CRISPR Cas9 : How CRISPR can be performed in the lab ?

Introduction

This tutorial provides a comprehensive step-by-step guide on performing CRISPR-Cas9 in the laboratory, based on the video by Animated Biology with Arpan. CRISPR-Cas9 is a revolutionary gene-editing technology that allows for precise modifications to DNA, making it a powerful tool in genetic research, medicine, and biotechnology.

Step 1: Design the Guide RNA

• Identify the target gene you wish to edit.
• Design a guide RNA (gRNA) that matches a specific sequence in the target gene.
• Ensure the gRNA is approximately 20 nucleotides long and includes a protospacer adjacent motif (PAM) sequence (typically "NGG").
• Use online tools and databases to assist in gRNA design.

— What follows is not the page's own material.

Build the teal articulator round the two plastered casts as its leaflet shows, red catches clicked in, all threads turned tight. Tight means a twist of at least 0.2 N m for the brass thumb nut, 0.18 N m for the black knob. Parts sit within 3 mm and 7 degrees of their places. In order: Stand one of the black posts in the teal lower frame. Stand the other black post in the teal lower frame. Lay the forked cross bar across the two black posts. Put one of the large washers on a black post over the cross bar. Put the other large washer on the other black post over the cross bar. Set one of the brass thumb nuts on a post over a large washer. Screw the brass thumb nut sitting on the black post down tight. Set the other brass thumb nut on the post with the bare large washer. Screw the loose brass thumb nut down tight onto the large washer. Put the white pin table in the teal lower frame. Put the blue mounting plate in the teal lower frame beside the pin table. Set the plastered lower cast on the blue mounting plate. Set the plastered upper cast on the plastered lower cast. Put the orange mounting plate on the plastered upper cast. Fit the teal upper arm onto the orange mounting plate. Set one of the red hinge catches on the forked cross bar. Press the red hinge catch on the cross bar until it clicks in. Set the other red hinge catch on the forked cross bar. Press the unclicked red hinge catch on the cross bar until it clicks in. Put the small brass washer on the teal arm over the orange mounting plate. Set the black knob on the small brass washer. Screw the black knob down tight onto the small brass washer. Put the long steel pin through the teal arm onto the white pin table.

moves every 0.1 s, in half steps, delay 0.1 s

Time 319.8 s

Step 2: Construct the CRISPR-Cas9 Plasmid

• Obtain the Cas9 nuclease and the designed gRNA sequence.
• Use molecular cloning techniques to insert the gRNA sequence into a plasmid that expresses both the gRNA and Cas9.
• Confirm the successful construction of the plasmid through restriction enzyme digestion and sequencing.

Step 3: Transfect the Target Cells

• Choose an appropriate method for transfecting the plasmid into your target cells (e.g., lipofection, electroporation, or viral delivery).
• Prepare your cells in culture, ensuring they are in the logarithmic growth phase for optimal transfection efficiency.
• Follow the protocols for your chosen transfection method carefully to maximize uptake.

Step 4: Selection and Screening of Edited Cells

• After transfection, allow time for the cells to express the Cas9 and gRNA.
• Apply selection markers (if available) to identify successfully edited cells.
• Use techniques such as PCR and Sanger sequencing to screen for the presence of desired mutations in the target gene.

Step 5: Validate the Gene Editing

• Validate the intended edit by performing additional sequencing on the target region.
• Assess the efficiency of the edit and check for off-target effects using methods such as T7 endonuclease I assay or whole-genome sequencing.
• Analyze the phenotypic changes resulting from the gene edit to confirm functional impact.

Conclusion

In this tutorial, we covered the essential steps for performing CRISPR-Cas9 in the laboratory, from designing the gRNA to validating gene edits. Understanding these steps is crucial for researchers looking to harness this powerful gene-editing technology. As a next step, consider exploring applications of CRISPR-Cas9 in your area of study, or review the latest advancements in CRISPR technology to stay updated on best practices and innovations.